Bash: how to print and run a cmd array which has the pipe operator, |, in it

Question

This is a follow-up to my question here: How to write bash function to print and run command when the command has arguments with spaces or things to be expanded

Suppose I have this function to print and run a command stored in an array:

# Print and run the cmd stored in the passed-in array
print_and_run() {
    echo "Running cmd:  $*"
    # run the command by calling all elements of the command array at once
    "$@"
}

This works fine:

cmd_array=(ls -a /)
print_and_run "${cmd_array[@]}"

But this does NOT work:

cmd_array=(ls -a / | grep "home")
print_and_run "${cmd_array[@]}"

Error: syntax error near unexpected token `|':

eRCaGuy_hello_world/bash$ ./print_and_run.sh 
./print_and_run.sh: line 55: syntax error near unexpected token `|'
./print_and_run.sh: line 55: `cmd_array=(ls -a / | grep "home")'

How can I get this concept to work with the pipe operator (|) in the command?

The problem is not in `print_and_run` but in `var=(foo | bar)` .. you'll need to escape the pipe character. — himdel, Feb 17 '22 at 00:16
@himdel, how do I escape it? If I do this: `cmd_array=(ls -a / \| grep "home")` then bash now thinks `|` is an *input* to the `ls` command, and I get: `ls: cannot access '|': No such file or directory` — Gabriel Staples, Feb 17 '22 at 00:35
To be clear, my strong advice here is "don't". When you need compound commands represented in a single command line with no syntax, that's a place for a shell function. For example, `grepping_for() { local pattern="$1"; "$@" | grep -e "$pattern"; }` allows `cmd_array=( grepping_for "home" ls -a / )` to be represented safely. Or, y'know, you can just use `set -x` with `PS4` to customize its output, and let the shell do the logging for you instead of implementing it by hand at all in the first place. — Charles Duffy, Feb 17 '22 at 00:51
@CharlesDuffy, thank you. I'm still trying to absorb everything. Would you mind demonstrating the `set -x` with custom `PS4` alternative too? The problem is, I'd like only *some* commands to be printed before they are run, not _all_ commands. Is that possible? — Gabriel Staples, Feb 17 '22 at 01:12
`set -x` is a little noisy -- you can turn it off with `set +x`, but the syntax needed to suppress the `set +x` command _itself_ being logged is a little uglier; so it's not perfect. That said, consider, at the top of your script: `PS4='$BASH_SOURCE:$LINENO+'`, and then later when you want to log a command: `set -x; ls -a / | grep "home"; { set +x; } 2>/dev/null` — Charles Duffy, Feb 17 '22 at 01:15
BTW, if you want to log the pipeline all as one line, one can use `set -v` instead of `set -x` (and similarly, `{ set +v; } 2>/dev/null` to silently disable); but that doesn't show you the values of substituted variables, so it's of limited utility in the same way that `eval` with a completely non-parameterized string is. — Charles Duffy, Feb 17 '22 at 01:17

Charles Duffy · Answer 1 · 2022-02-17T01:21:01.170

If you want to treat an array element containing only | as an instruction to generate a pipeline, you can do that. I don't recommend it -- it means you have security risk if you don't verify that variables into your string can't consist only of a single pipe character -- but it's possible.

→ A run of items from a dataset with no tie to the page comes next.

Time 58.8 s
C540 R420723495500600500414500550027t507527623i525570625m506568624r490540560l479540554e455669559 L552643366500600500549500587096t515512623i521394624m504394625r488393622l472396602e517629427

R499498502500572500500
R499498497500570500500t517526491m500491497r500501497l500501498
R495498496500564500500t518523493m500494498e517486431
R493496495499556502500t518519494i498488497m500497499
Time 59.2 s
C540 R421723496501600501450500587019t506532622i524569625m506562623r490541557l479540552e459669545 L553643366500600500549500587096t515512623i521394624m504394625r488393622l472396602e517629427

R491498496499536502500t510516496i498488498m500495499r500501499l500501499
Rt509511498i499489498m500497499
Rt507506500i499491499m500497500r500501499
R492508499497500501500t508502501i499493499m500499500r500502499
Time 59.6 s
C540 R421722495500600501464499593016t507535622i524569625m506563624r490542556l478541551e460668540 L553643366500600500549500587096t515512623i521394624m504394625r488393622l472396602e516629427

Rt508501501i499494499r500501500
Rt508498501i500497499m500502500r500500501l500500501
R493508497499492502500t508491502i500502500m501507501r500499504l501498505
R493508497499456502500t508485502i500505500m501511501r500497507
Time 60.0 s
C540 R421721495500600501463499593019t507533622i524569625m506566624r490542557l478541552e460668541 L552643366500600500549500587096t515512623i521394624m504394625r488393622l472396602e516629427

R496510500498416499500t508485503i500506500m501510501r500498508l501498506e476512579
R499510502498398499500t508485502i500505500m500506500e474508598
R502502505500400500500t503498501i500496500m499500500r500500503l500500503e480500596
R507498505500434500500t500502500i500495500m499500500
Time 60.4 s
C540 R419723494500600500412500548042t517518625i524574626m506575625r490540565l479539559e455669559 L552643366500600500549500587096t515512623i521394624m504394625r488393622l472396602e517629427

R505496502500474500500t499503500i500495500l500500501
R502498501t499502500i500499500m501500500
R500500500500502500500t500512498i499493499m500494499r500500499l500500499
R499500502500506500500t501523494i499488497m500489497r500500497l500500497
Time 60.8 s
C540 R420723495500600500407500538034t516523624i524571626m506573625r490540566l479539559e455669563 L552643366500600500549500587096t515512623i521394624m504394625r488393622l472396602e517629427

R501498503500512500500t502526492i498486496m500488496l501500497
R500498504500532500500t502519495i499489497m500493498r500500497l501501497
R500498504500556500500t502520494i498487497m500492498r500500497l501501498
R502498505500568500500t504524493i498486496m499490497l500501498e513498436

Below, we create a random single-use "$pipe" sigil to make that attack harder. If you're unwilling to do that, change [[ $arg = "$pipe" ]] to [[ $arg = "|" ]].

# generate something random to make an attacker's job harder
pipe=$(uuidgen)

# use that randomly-generated sigil in place of | in our array
cmd_array=(
  ls -a /
  "$pipe" grep "home"
)

exec_array_pipe() {
  local arg cmd_q
  local -a cmd=( )
  while (( $# )); do
    arg=$1; shift
    if [[ $arg = "$pipe" ]]; then
      # log an eval-safe copy of what we're about to run
      printf -v cmd_q '%q ' "${cmd[@]}"
      echo "Starting pipeline component: $cmd_q" >&2
      # Recurse into a new copy of ourselves as a child process
      "${cmd[@]}" | exec_array_pipe "$@"
      return
    fi
    cmd+=( "$arg" )
  done
  printf -v cmd_q '%q ' "${cmd[@]}"
  echo "Starting pipeline component: $cmd_q" >&2
  "${cmd[@]}"
}

exec_array_pipe "${cmd_array[@]}"

See this running in an online sandbox at https://ideone.com/IWOTfO

Gabriel Staples · Answer 2 · 2022-02-17T00:45:15.943

1

Do this instead. It works.

print_and_run() {
    echo "Running cmd: $1"
    eval "$1"
}

Example usage:

cmd='ls -a / | grep -C 9999 --color=always "home"'
print_and_run "$cmd"

Output:

Running cmd: ls -a / | grep -C 9999 --color=always "home"
(rest of output here, with the word "home" highlighted in red)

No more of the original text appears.